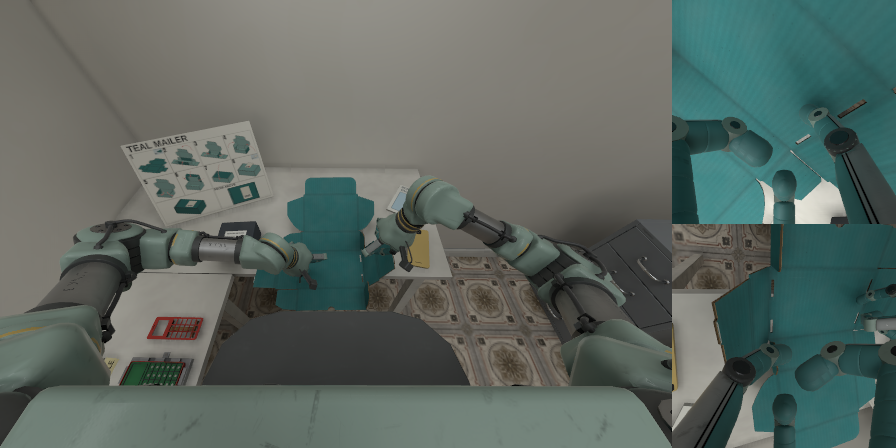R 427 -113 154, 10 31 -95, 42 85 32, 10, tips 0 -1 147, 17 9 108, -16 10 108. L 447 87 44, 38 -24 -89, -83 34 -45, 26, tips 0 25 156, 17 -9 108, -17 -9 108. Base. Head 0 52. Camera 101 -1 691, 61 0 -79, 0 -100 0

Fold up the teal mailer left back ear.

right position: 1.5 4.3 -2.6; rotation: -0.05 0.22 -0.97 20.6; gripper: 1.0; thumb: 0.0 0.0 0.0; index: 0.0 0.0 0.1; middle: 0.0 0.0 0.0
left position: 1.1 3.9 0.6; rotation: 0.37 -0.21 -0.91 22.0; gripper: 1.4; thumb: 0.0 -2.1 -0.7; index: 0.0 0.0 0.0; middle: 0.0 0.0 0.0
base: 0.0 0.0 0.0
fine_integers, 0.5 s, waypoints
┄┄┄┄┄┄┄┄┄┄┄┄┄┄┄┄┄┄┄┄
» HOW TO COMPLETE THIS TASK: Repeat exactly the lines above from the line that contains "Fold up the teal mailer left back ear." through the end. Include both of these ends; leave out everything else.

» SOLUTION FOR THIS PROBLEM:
Fold up the teal mailer left back ear.

right position: 1.5 4.3 -2.6; rotation: -0.05 0.22 -0.97 20.6; gripper: 1.0; thumb: 0.0 0.0 0.0; index: 0.0 0.0 0.1; middle: 0.0 0.0 0.0
left position: 1.1 3.9 0.6; rotation: 0.37 -0.21 -0.91 22.0; gripper: 1.4; thumb: 0.0 -2.1 -0.7; index: 0.0 0.0 0.0; middle: 0.0 0.0 0.0
base: 0.0 0.0 0.0
fine_integers, 0.5 s, waypoints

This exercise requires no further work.